When she opens her eyes, she sees that the darkness is leavened by a dull glow. A red light, or the black-red below red. She sees by the reflected heat of her own body, and by that light she sees also that the space that drinks that heat is cold.

Not brutally cold. Not dangerously cold--well, dangerous for frailer things, enough cold to make a warm animal breath mist in the humidity, but not freeze to rime. But the Imogen has never met cold that could discomfort her, neither in this world nor the dead one.

She smells her brother in the dark, but the scent is old. Days gone, and soaked into the stone. She is alone. She has been a long time awakening.

Something twists inside her. The lenses of her eyes flex, alter, stretch wide. Her eyes enlarge, the sockets growing to encompass them. Now she sees clearly, as if in broad and detailed afternoon.

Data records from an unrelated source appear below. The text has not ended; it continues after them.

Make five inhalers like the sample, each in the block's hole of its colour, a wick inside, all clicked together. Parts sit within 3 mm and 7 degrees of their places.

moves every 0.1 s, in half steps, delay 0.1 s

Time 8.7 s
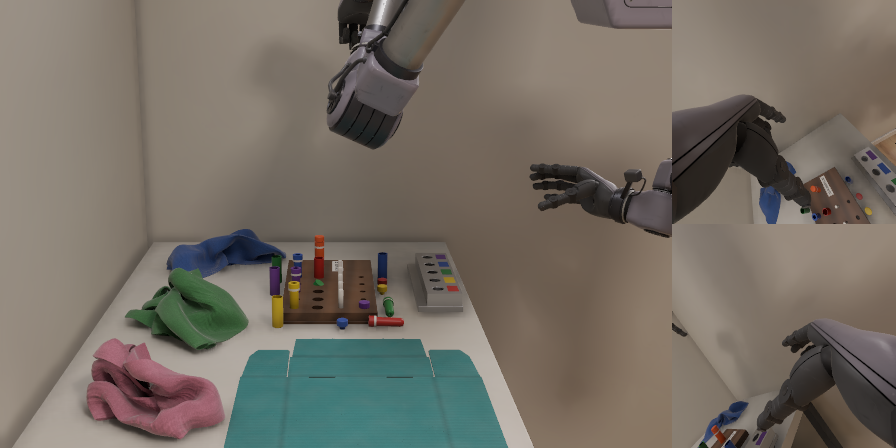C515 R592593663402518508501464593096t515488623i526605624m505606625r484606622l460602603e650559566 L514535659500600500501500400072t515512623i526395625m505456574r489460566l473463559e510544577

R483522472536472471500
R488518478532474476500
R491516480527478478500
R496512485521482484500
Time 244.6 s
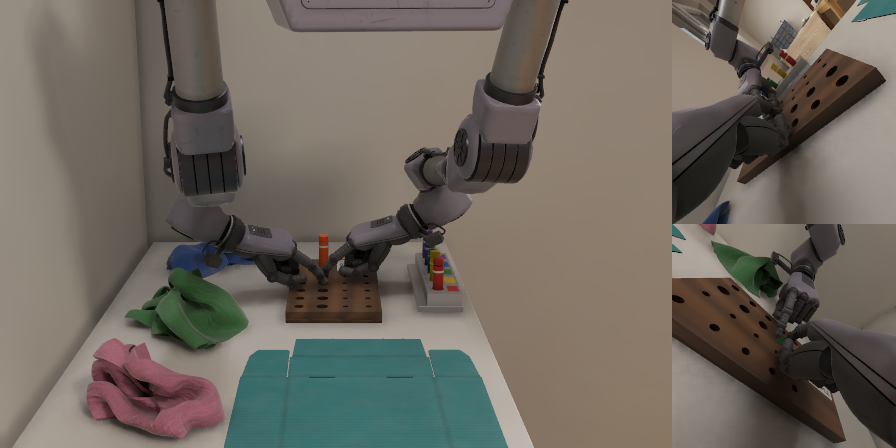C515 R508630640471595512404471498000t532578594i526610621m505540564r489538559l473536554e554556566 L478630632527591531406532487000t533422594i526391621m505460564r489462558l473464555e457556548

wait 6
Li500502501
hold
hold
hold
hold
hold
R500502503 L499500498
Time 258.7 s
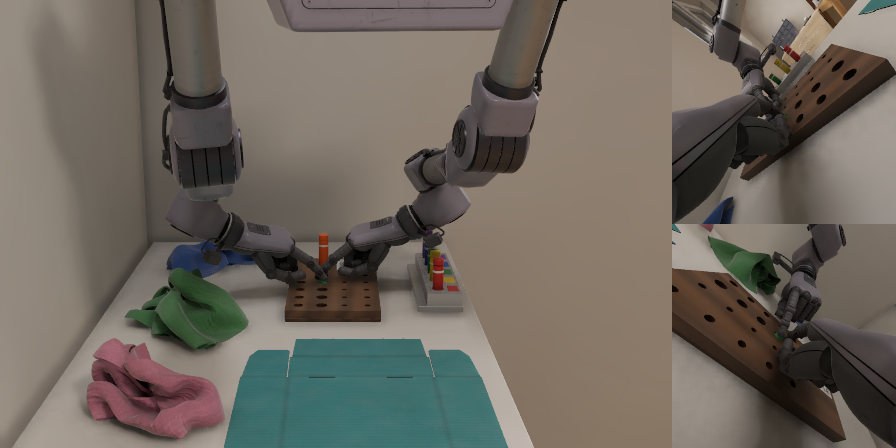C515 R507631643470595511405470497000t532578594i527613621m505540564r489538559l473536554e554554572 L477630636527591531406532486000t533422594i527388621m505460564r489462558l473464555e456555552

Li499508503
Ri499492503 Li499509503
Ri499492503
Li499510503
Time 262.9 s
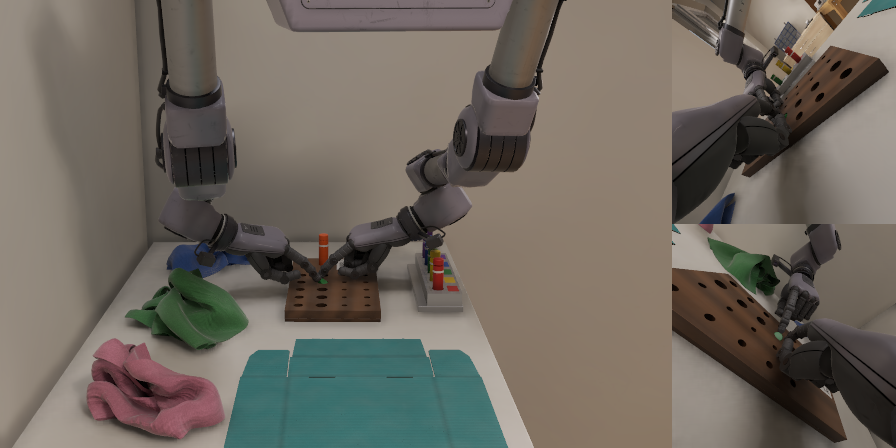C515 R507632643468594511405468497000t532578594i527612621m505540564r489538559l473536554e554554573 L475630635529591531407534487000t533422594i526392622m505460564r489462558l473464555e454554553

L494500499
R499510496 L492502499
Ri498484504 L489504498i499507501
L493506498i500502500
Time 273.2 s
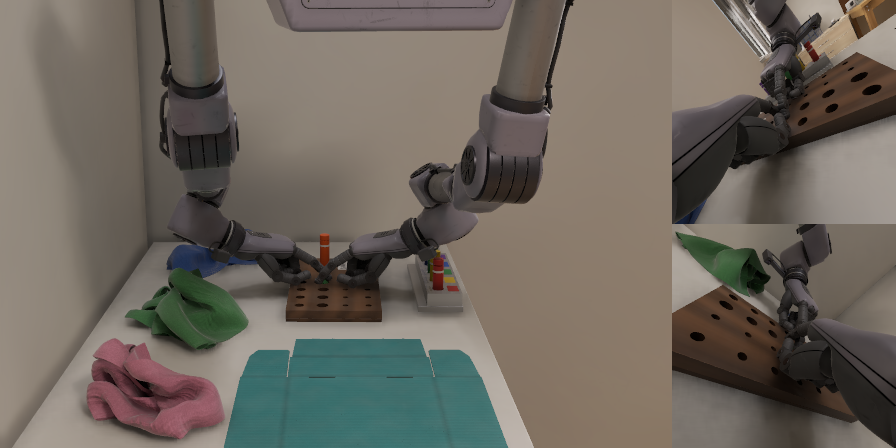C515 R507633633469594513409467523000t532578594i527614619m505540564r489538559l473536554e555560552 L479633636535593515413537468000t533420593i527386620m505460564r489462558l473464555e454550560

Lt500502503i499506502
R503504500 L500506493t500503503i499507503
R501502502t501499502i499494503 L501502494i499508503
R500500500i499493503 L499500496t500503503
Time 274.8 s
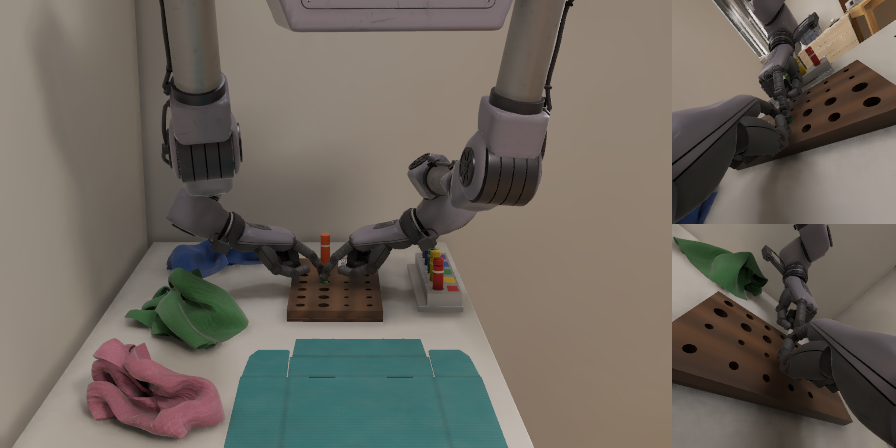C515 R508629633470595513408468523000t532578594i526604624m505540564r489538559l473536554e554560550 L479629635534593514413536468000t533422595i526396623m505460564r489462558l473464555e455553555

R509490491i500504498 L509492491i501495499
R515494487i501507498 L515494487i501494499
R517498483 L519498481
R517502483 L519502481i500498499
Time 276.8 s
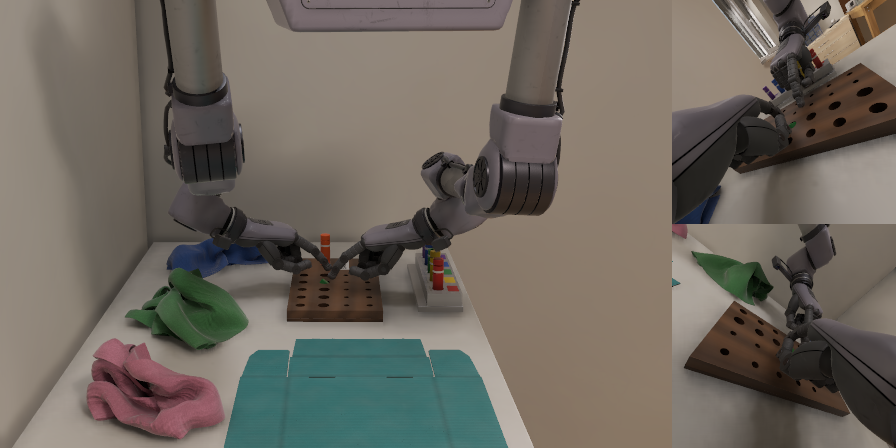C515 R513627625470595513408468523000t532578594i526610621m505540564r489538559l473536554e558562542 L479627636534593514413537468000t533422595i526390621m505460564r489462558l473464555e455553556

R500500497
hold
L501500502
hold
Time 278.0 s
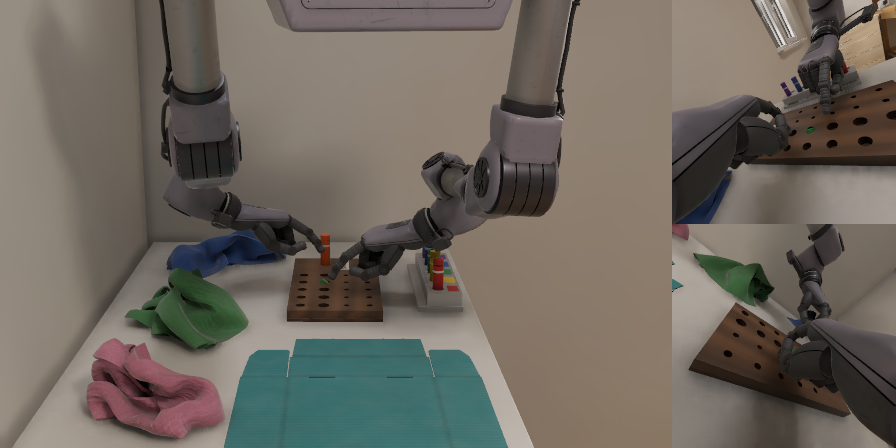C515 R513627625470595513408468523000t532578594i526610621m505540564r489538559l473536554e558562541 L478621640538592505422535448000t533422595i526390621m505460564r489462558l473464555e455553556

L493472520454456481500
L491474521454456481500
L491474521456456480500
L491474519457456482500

She rises up from a pallet of hard stone and steps out of her coffin, feeling the restless flex of pinions along her spine. The wings strain out, broad vanes made visible by the heat of blood within, and strike against the hard low stones overhead.

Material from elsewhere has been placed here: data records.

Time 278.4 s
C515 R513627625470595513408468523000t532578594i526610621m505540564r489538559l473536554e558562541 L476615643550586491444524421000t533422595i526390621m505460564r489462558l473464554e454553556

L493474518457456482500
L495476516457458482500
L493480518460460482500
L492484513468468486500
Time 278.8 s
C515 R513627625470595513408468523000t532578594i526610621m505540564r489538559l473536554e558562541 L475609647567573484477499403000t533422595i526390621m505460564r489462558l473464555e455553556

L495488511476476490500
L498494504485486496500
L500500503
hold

There was a fire here, but it has burned to char. Fire, Coals, Smoke. The smoke must have gone somewhere. Mustn't it? The scent of burning hangs on the air, coupled with an odor of bitter musk.

The smell of the brother.

She scoops a handful of charcoal and ash, brings them near her face. There is no heat left in them. The rock is wet, the ash saturated. When she wipes her hand on her thigh, pale caked streaks remain behind.

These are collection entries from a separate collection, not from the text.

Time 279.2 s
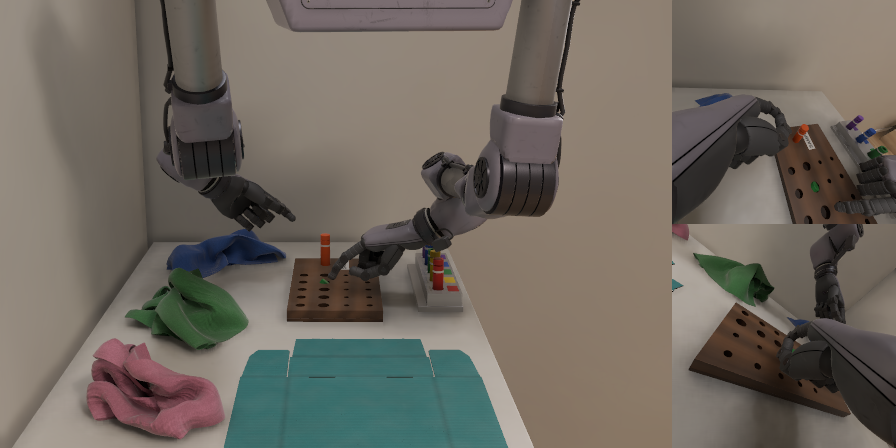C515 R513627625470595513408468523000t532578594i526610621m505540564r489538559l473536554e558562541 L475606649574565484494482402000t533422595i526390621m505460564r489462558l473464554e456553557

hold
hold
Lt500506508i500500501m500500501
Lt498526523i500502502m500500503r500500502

The sensitive hairs on her skin trace the ruffle of air movement. Upward, outward.

With the force of instinct, she knows what she must do.

Upward. Outward.

Or die.

She understands die. She does not prefer it.

The winding corridor twists and forks and forks again. But she feels the shape the echoes describe, smells the smoke, smells the darkness. Smells the path the brother took, and the cold remains of his second fire, and the meadow and the flowers beyond.

The Imogen moves into the air. It holds her, pushes back. Her feathers cup it, find resistance, row her forward on wingbeats silent as an owl's.

Echoes splinter off the falling water, but there is brightness beyond. The Imogen beats hard for speed, pinions feathering sand and stone, then folds her wings tight and arrows through the fall.